The Centers for Disease Control and Prevention (CDC) has released its annual National and State Healthcare-Associated Infections Progress Report, which found that acute care hospitals have made progress in eliminating health care-associated infections (HAIs) – though more work remains. The CDC lists the Partnership for Patients (PfP), which includes the association’s Essential Hospitals Engagement Network (EHEN), among initiatives that have lowered the rate of HAIs.

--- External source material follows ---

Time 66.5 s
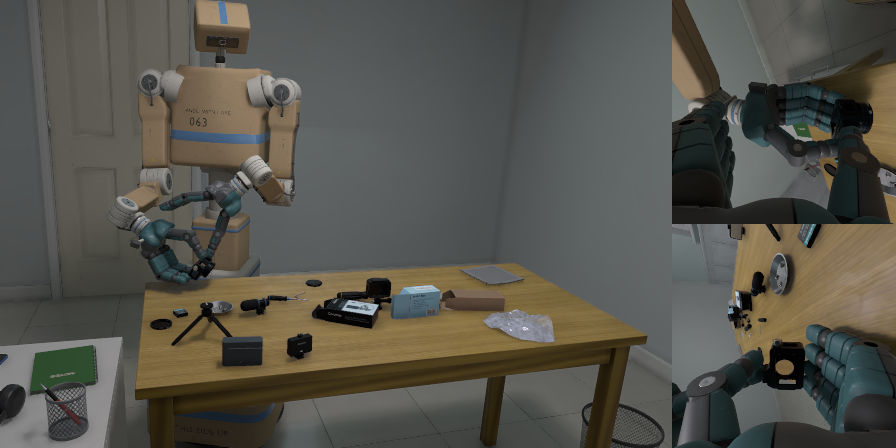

The CDC mentions significant reductions nationally for nearly all infections, with the most gains in central line-associated bloodstream infections (CLABSIs) and surgical site infections (SSIs). CLABSIs, which occur when bacteria enter the bloodstream through a catheter, have decreased 46 percent between 2008 and 2013. And SSIs, which occur after surgery in the part of the body where the surgery took place, have decreased 19 percent between 2008 and 2013. The SSIs tracked in the report are specific to 10 select surgical procedures.

Data are reported through the CDC’s National Healthcare Safety Network (NHSN), which more than 14,500 health care facilities nationwide use to track HAIs. The CDC discusses the importance of using data to evaluate HAIs and develop prevention strategies. For example, the report shows a 6 percent increase in catheter-associated urinary tract infections (CAUTIs) since 2009. CAUTIs are bladder infections (that can reach the kidneys) caused by bacteria that enter the urinary system through a urinary catheter. However, the CDC notes that initial 2014 data are now indicating a reversal of this trend, with CAUTIs starting to decrease, and credits initiatives such as the PfP with using existing data to target patient safety improvements.

The PfP is a national initiative that aims to reduce preventable hospital-acquired conditions and readmissions. As one of the PfP’s 26 hospital engagement networks, the EHEN makes use of the NHSN as one of several data collection and reporting tools.